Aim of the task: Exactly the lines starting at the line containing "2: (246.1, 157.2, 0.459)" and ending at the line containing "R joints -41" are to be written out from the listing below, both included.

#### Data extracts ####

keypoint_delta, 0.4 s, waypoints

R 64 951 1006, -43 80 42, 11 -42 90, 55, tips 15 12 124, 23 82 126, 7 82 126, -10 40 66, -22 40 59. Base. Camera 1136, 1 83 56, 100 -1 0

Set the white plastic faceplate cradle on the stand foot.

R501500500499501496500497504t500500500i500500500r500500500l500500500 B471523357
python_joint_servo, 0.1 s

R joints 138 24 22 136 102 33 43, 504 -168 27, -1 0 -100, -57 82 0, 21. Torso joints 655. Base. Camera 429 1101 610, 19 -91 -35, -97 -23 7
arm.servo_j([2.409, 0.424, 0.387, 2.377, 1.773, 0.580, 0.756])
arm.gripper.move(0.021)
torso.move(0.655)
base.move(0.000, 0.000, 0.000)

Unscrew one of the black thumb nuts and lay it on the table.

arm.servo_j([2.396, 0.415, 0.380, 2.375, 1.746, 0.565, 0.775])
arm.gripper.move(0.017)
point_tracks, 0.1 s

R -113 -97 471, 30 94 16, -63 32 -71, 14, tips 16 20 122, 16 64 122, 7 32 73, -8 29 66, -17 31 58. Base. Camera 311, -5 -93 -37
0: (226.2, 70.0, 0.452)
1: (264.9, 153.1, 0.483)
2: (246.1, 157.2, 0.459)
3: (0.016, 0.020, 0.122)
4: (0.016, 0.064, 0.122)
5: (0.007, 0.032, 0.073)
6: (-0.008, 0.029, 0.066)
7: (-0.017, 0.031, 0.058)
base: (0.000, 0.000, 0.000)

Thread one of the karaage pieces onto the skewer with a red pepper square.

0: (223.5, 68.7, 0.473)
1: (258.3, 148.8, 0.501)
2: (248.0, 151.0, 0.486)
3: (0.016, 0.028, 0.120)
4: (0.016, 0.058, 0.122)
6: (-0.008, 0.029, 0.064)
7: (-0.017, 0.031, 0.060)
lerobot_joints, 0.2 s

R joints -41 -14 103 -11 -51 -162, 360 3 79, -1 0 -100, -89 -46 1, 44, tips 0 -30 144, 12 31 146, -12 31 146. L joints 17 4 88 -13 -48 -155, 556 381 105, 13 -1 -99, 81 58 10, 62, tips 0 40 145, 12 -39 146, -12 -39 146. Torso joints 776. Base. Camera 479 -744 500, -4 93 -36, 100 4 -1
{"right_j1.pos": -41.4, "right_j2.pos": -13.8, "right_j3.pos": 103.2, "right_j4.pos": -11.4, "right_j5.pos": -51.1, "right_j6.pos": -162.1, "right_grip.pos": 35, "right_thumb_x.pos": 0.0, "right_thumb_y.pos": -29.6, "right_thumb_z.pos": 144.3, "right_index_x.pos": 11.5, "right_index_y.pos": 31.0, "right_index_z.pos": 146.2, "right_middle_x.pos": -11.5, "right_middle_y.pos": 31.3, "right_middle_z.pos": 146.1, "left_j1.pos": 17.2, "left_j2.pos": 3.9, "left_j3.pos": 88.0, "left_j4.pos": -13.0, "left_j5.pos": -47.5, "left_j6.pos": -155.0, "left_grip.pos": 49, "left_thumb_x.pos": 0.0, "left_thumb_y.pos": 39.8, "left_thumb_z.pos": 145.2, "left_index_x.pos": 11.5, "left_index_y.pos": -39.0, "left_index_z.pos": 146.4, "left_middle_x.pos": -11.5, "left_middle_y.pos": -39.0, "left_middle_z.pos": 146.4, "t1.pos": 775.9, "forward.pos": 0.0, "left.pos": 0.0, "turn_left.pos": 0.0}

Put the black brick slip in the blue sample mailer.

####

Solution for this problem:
2: (246.1, 157.2, 0.459)
3: (0.016, 0.020, 0.122)
4: (0.016, 0.064, 0.122)
5: (0.007, 0.032, 0.073)
6: (-0.008, 0.029, 0.066)
7: (-0.017, 0.031, 0.058)
base: (0.000, 0.000, 0.000)

Thread one of the karaage pieces onto the skewer with a red pepper square.

0: (223.5, 68.7, 0.473)
1: (258.3, 148.8, 0.501)
2: (248.0, 151.0, 0.486)
3: (0.016, 0.028, 0.120)
4: (0.016, 0.058, 0.122)
6: (-0.008, 0.029, 0.064)
7: (-0.017, 0.031, 0.060)
lerobot_joints, 0.2 s

R joints -41 -14 103 -11 -51 -162, 360 3 79, -1 0 -100, -89 -46 1, 44, tips 0 -30 144, 12 31 146, -12 31 146. L joints 17 4 88 -13 -48 -155, 556 381 105, 13 -1 -99, 81 58 10, 62, tips 0 40 145, 12 -39 146, -12 -39 146. Torso joints 776. Base. Camera 479 -744 500, -4 93 -36, 100 4 -1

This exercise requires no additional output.